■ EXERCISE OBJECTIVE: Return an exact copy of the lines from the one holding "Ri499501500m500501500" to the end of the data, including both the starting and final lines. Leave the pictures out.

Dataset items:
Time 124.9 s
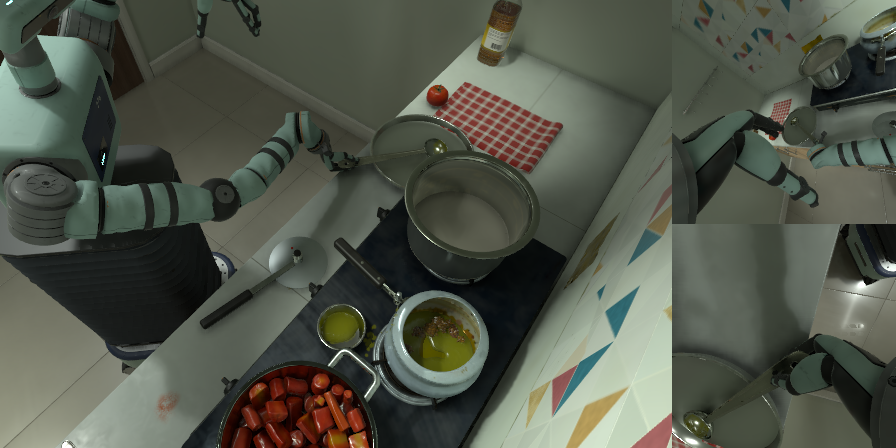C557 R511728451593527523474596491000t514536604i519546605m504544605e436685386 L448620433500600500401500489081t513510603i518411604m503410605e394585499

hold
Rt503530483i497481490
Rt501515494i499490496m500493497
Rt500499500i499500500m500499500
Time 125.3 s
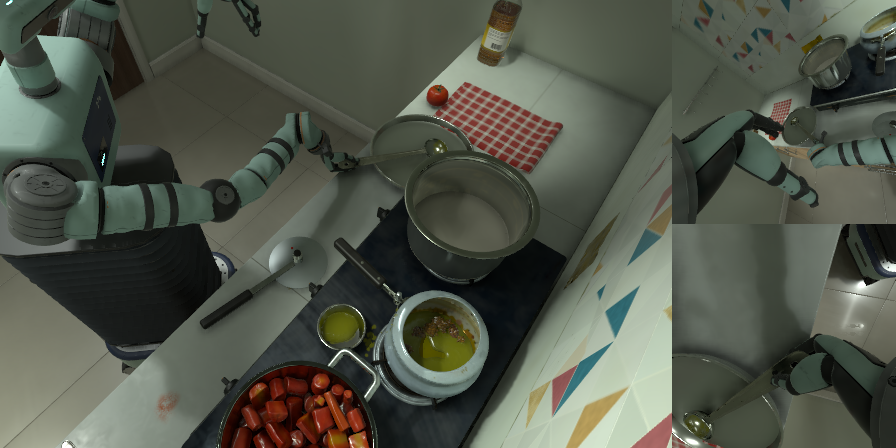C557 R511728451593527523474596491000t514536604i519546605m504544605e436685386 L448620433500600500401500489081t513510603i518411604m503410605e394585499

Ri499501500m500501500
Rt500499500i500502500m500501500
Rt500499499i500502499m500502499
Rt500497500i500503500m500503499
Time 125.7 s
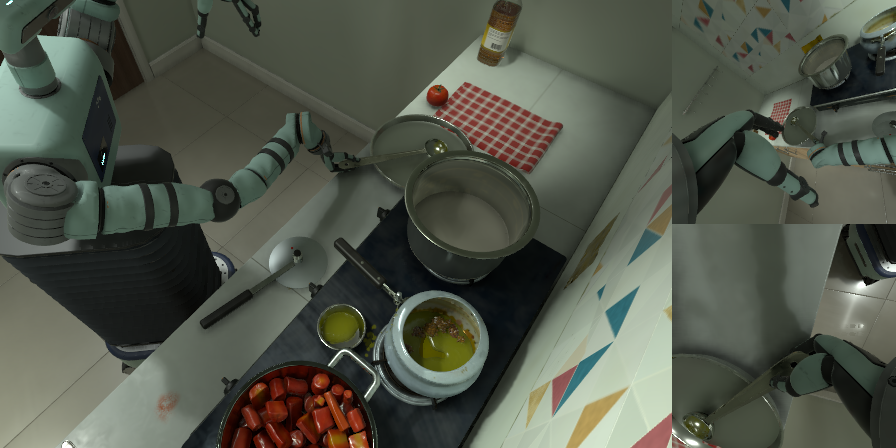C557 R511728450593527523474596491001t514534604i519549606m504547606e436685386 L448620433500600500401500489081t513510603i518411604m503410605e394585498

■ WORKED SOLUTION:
Ri499501500m500501500
Rt500499500i500502500m500501500
Rt500499499i500502499m500502499
Rt500497500i500503500m500503499
Time 125.7 s
C557 R511728450593527523474596491001t514534604i519549606m504547606e436685386 L448620433500600500401500489081t513510603i518411604m503410605e394585498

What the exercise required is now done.